All of this points to an undeniable shift in education—that is, teachers are losing a once-valuable tool (homework) and shifting more work back into the classroom. And while new technologies will continue to change the education landscape in heretofore unknown ways, one time-tested winning strategy is to go back to basics.
And some of “the basics” have slipped rapidly away. Some college students in elite universities arrive on campus never having read an entire book. Many university professors bemoan the newfound inability of students to write essays or deconstruct basic story components. Canada’s average PISA scores—a test of 15-year-olds in math, reading and science—have plummeted. In math, student test scores have dropped 35 points—the PISA equivalent of nearly two years of lost learning—in the last two decades. In reading, students have fallen about one year behind while science scores dropped moderately.
The decline in Canadian student achievement predates the widespread access of generative AI, but AI complicates the problem. Again, the solution needn’t be costly or complicated. There’s a reason why many tech CEOs famously send their children to screen-free schools. If technology is too tempting, in or outside of class, students should write with a pencil and paper. If ChatGPT is too hard to detect (and we know it is, because even AI often can’t accurately detect AI), in-class essays and assignments make sense.
And crucially, standardized tests provide the most reliable equitable measure of student progress, and if properly monitored, they’re AI-proof. Yet standardized testing is on the wane in Canada, thanks to long-standing attacks from teacher unions and other opponents, and despite broad support from parents. Now more than ever, parents and educators require reliable data to access the ability of students. Standardized testing varies widely among the provinces, but parents in every province should demand a strong standardized testing regime.

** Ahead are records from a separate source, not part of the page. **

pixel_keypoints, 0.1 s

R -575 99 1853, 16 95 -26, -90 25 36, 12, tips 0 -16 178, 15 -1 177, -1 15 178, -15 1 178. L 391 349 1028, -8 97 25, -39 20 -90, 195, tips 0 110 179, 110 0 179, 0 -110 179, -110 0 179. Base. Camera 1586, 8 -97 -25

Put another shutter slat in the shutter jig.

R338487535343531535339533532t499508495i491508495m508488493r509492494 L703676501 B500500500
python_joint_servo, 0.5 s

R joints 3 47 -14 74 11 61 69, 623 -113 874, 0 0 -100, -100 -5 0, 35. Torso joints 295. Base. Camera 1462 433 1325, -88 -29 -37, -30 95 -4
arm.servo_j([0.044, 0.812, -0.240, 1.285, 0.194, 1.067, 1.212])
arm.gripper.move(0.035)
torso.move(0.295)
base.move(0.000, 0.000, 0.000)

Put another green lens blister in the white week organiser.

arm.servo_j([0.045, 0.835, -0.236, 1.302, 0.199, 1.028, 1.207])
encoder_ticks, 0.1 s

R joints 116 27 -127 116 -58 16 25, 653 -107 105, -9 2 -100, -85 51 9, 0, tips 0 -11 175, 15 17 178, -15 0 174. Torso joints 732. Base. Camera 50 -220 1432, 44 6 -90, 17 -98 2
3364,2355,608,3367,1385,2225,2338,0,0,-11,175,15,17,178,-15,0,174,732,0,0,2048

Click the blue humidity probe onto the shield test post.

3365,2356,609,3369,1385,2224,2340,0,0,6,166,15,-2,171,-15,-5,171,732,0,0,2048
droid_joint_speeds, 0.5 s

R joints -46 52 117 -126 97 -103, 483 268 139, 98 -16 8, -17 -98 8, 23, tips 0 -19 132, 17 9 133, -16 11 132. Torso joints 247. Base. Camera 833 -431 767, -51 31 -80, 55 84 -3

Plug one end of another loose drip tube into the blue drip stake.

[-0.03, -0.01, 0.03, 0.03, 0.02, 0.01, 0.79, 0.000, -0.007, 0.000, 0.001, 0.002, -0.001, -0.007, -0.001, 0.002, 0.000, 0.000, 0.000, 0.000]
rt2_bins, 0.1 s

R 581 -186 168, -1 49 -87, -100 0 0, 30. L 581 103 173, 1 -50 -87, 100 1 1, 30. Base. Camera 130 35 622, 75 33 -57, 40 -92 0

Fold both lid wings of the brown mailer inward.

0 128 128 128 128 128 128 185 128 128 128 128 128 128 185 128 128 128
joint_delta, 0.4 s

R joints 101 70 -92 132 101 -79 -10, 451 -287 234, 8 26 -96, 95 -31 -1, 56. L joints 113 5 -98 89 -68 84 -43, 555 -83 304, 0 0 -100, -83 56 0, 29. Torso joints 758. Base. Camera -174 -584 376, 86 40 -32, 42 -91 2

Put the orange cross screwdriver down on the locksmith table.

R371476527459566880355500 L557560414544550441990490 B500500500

AI may be here to stay and it may play a large role in the future of education. But if schools deprive students of the ability to read books, structure clear sentences, correspond organically with other humans and complete their own work, they will do students no favours. The best way to ensure kids are “future ready”—to borrow a phrase oft-used to justify seesawing educational tech trends—is to school them in the basics.